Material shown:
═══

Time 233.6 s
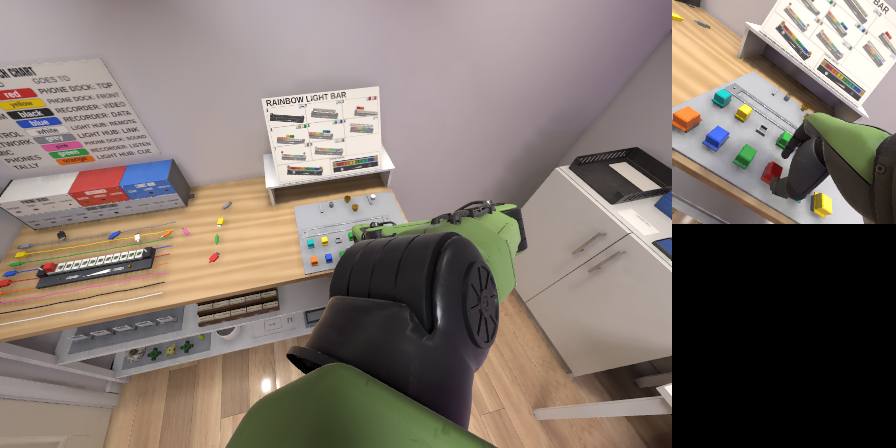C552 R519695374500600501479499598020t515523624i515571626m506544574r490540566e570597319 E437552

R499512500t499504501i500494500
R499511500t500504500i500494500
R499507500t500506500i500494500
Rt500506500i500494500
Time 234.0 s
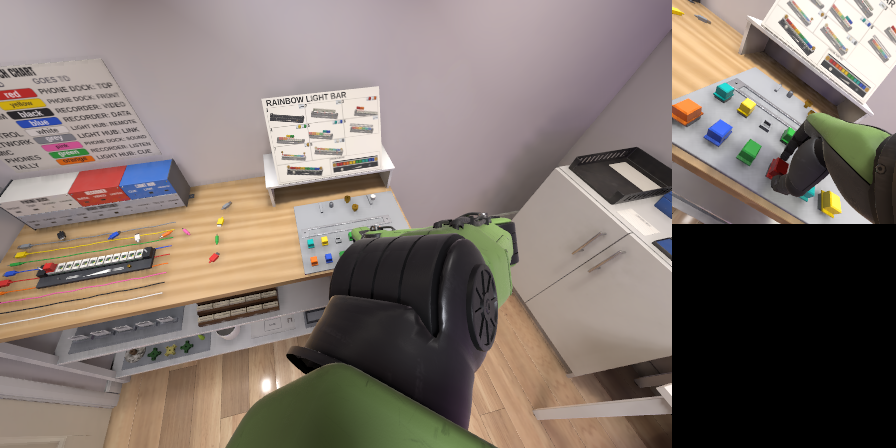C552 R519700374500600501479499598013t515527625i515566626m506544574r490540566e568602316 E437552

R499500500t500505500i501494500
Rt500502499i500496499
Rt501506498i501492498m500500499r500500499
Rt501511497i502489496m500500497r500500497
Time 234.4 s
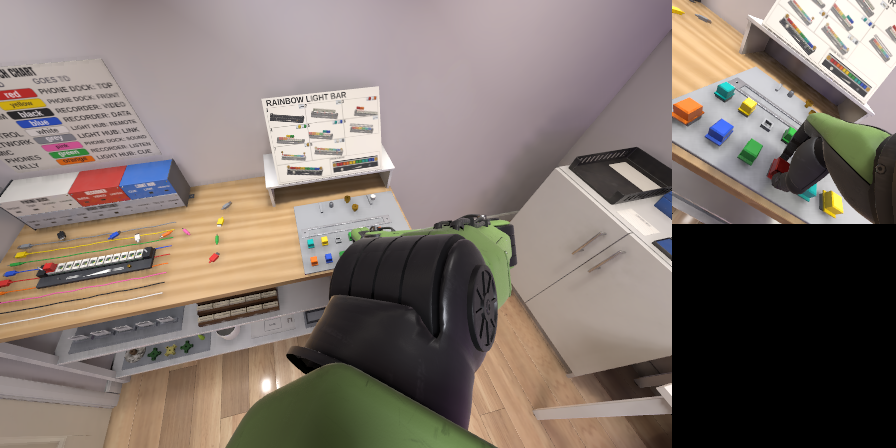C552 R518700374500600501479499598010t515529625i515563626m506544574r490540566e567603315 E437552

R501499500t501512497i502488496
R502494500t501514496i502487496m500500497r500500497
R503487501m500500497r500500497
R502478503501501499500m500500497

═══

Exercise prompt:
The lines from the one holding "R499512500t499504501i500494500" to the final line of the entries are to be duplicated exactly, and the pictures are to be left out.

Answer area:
R499512500t499504501i500494500
R499511500t500504500i500494500
R499507500t500506500i500494500
Rt500506500i500494500
Time 234.0 s
C552 R519700374500600501479499598013t515527625i515566626m506544574r490540566e568602316 E437552

R499500500t500505500i501494500
Rt500502499i500496499
Rt501506498i501492498m500500499r500500499
Rt501511497i502489496m500500497r500500497
Time 234.4 s
C552 R518700374500600501479499598010t515529625i515563626m506544574r490540566e567603315 E437552

R501499500t501512497i502488496
R502494500t501514496i502487496m500500497r500500497
R503487501m500500497r500500497
R502478503501501499500m500500497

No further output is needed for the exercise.